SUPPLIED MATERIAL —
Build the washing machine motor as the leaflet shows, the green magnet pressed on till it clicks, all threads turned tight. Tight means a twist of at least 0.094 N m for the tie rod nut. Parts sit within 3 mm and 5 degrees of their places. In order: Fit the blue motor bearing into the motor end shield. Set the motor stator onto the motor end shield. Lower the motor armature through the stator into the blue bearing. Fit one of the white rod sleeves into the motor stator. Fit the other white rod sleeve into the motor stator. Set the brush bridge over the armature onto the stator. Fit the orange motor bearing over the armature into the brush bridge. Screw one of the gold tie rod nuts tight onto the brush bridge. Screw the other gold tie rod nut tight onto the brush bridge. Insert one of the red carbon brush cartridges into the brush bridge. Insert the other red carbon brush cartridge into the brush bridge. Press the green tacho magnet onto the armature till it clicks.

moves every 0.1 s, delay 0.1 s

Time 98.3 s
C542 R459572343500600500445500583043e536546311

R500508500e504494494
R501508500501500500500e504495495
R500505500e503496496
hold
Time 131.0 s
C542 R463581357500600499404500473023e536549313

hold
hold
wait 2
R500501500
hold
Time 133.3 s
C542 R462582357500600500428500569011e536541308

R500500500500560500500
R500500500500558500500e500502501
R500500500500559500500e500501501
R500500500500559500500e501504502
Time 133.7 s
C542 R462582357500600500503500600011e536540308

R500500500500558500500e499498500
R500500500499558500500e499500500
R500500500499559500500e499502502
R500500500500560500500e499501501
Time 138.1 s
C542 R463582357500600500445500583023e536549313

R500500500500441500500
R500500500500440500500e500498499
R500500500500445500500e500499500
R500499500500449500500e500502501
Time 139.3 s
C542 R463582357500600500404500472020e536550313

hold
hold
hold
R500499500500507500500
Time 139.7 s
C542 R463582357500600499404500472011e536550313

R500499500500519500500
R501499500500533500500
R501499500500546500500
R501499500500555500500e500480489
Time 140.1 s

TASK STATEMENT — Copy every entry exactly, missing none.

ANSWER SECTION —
Build the washing machine motor as the leaflet shows, the green magnet pressed on till it clicks, all threads turned tight. Tight means a twist of at least 0.094 N m for the tie rod nut. Parts sit within 3 mm and 5 degrees of their places. In order: Fit the blue motor bearing into the motor end shield. Set the motor stator onto the motor end shield. Lower the motor armature through the stator into the blue bearing. Fit one of the white rod sleeves into the motor stator. Fit the other white rod sleeve into the motor stator. Set the brush bridge over the armature onto the stator. Fit the orange motor bearing over the armature into the brush bridge. Screw one of the gold tie rod nuts tight onto the brush bridge. Screw the other gold tie rod nut tight onto the brush bridge. Insert one of the red carbon brush cartridges into the brush bridge. Insert the other red carbon brush cartridge into the brush bridge. Press the green tacho magnet onto the armature till it clicks.

moves every 0.1 s, delay 0.1 s

Time 98.3 s
C542 R459572343500600500445500583043e536546311

R500508500e504494494
R501508500501500500500e504495495
R500505500e503496496
hold
Time 131.0 s
C542 R463581357500600499404500473023e536549313

hold
hold
wait 2
R500501500
hold
Time 133.3 s
C542 R462582357500600500428500569011e536541308

R500500500500560500500
R500500500500558500500e500502501
R500500500500559500500e500501501
R500500500500559500500e501504502
Time 133.7 s
C542 R462582357500600500503500600011e536540308

R500500500500558500500e499498500
R500500500499558500500e499500500
R500500500499559500500e499502502
R500500500500560500500e499501501
Time 138.1 s
C542 R463582357500600500445500583023e536549313

R500500500500441500500
R500500500500440500500e500498499
R500500500500445500500e500499500
R500499500500449500500e500502501
Time 139.3 s
C542 R463582357500600500404500472020e536550313

hold
hold
hold
R500499500500507500500
Time 139.7 s
C542 R463582357500600499404500472011e536550313

R500499500500519500500
R501499500500533500500
R501499500500546500500
R501499500500555500500e500480489
Time 140.1 s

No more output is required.